Fasilitas pembebasan pajak ini dapat diterima oleh pegawai tetap maupun pegawai tidak tetap atau tenaga kerja lepas yang memenuhi sejumlah kriteria. Untuk pegawai tetap, insentif diberikan kepada mereka yang memiliki penghasilan bruto tetap dan teratur tidak lebih dari Rp10 juta per bulan.

Sementara untuk pegawai tidak tetap atau tenaga kerja lepas yang menerima upah secara harian, mingguan, satuan, atau borongan, insentif dapat diberikan apabila rata-rata upah dalam satu hari tidak melebihi Rp500 ribu atau maksimal Rp10 juta per bulan.

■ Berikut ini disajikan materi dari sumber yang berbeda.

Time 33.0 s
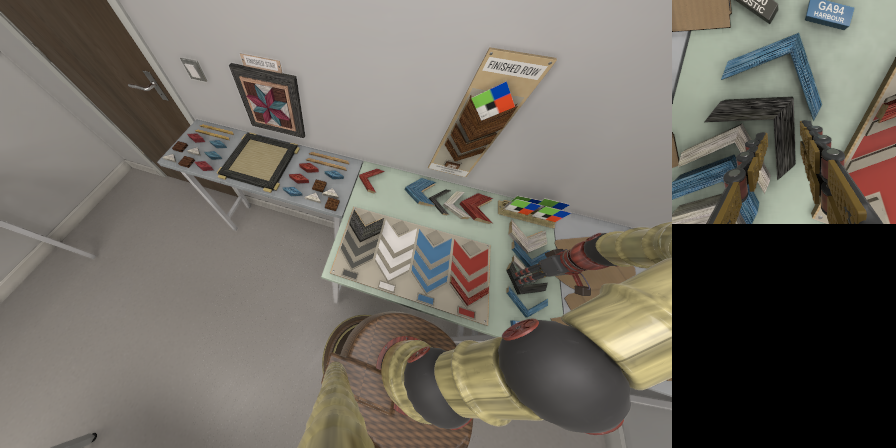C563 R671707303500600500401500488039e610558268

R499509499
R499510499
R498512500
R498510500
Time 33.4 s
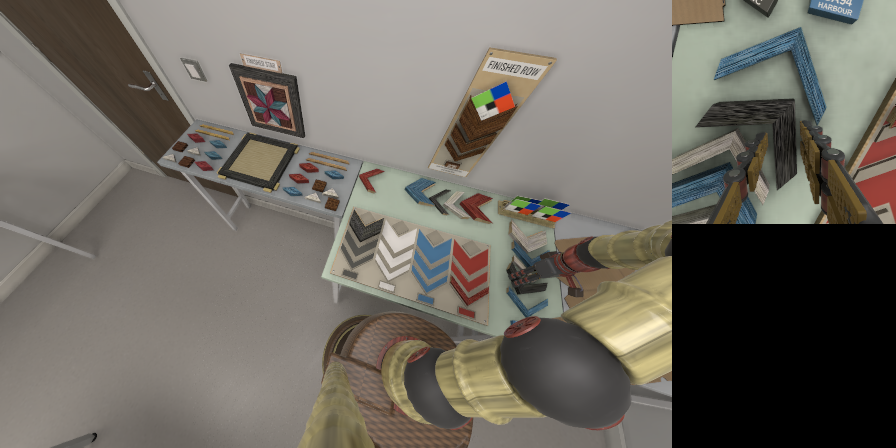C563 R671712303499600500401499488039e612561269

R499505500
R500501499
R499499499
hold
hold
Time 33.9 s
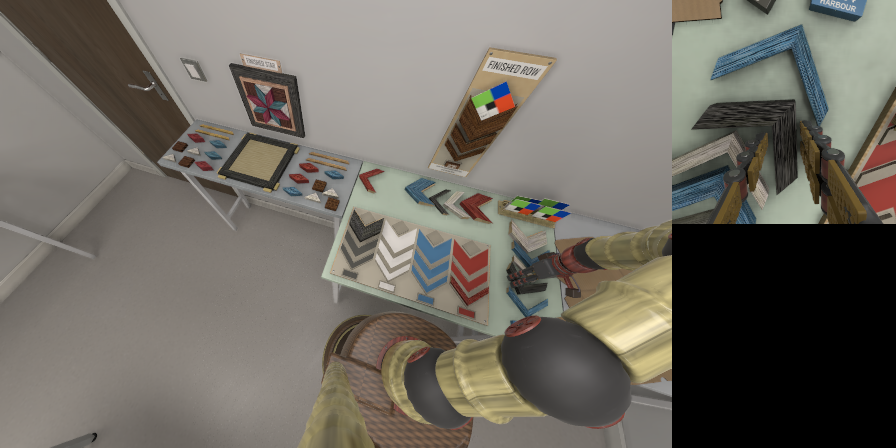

Selain batasan penghasilan, terdapat beberapa persyaratan administratif yang harus dipenuhi oleh calon penerima insentif. Pekerja wajib memiliki Nomor Pokok Wajib Pajak (NPWP) atau Nomor Induk Kependudukan (NIK) yang telah diadministrasikan oleh Direktorat Jenderal Kependudukan dan Pencatatan Sipil serta terintegrasi dengan sistem administrasi Direktorat Jenderal Pajak (DJP).

Kriteria penting lainnya adalah pekerja yang bersangkutan tidak sedang menerima insentif PPh 21 DTP lainnya berdasarkan peraturan perundang-undangan di bidang perpajakan. Dengan kata lain, seorang pekerja tidak bisa menerima dua jenis insentif pajak secara bersamaan pada periode yang sama.

Dalam PMK tersebut juga ditegaskan bahwa penghasilan yang memperoleh insentif PPh 21 DTP tidak termasuk penghasilan yang telah dikenai pajak penghasilan bersifat final sesuai ketentuan peraturan perundang-undangan perpajakan lainnya.

Secara teknis, skema pembebasan pajak ini bekerja dengan cara PPh 21 tetap dipotong secara administratif oleh pemberi kerja dari gaji pegawai. Namun, nilai pajak tersebut akan dibayarkan kembali secara tunai oleh perusahaan kepada pekerja bersamaan dengan pembayaran penghasilan, sehingga tidak mengurangi penghasilan bersih yang diterima pekerja.

Menurut Pasal 5 PMK 105/2025, PPh 21 yang dipotong harus dibayarkan secara tunai oleh pemberi kerja pada saat pembayaran penghasilan. Kewajiban tersebut tetap berlaku meskipun perusahaan memberikan tunjangan PPh 21. Yang menarik, pembayaran tunai PPh 21 DTP ini tidak dianggap sebagai penghasihan yang dikenakan pajak.

Pelaporan atas pemanfaatan insentif Pajak Penghasilan yang ditanggung pemerintah ini dilakukan melalui penyampaian Surat Pemberitahuan Masa Pajak Penghasilan Pasal 21/26 untuk masa pajak Januari sampai dengan Desember 2026.

Asosiasi Serikat Pekerja Seluruh Indonesia (Aspirasi) menyambut baik langkah pemerintah membebaskan pajak penghasilan bagi pekerja dengan upah di bawah Rp10 juta. Kebijakan ini dinilai dapat memberikan tambahan dana bagi para pekerja untuk memenuhi kebutuhan hidup sehari-hari.

Dengan kebijakan ini, pemerintah berharap konsumsi rumah tangga tetap terjaga dan sektor-sektor padat karya serta pariwisata mampu bertahan sekaligus menyerap tenaga kerja lebih banyak di tengah dinamika perekonomian nasional. Stimulus fiskal ini juga diharapkan dapat memberikan efek berganda terhadap roda perekonomian di tingkat rumah tangga.

Kebijakan pembebasan PPh 21 bagi pekerja dengan gaji maksimal Rp10 juta ini menunjukkan komitmen pemerintah dalam menjaga kesejahteraan pekerja di sektor-sektor yang menjadi tulang punggung ekonomi Indonesia, terutama di tengah tekanan ekonomi global yang masih berlanjut.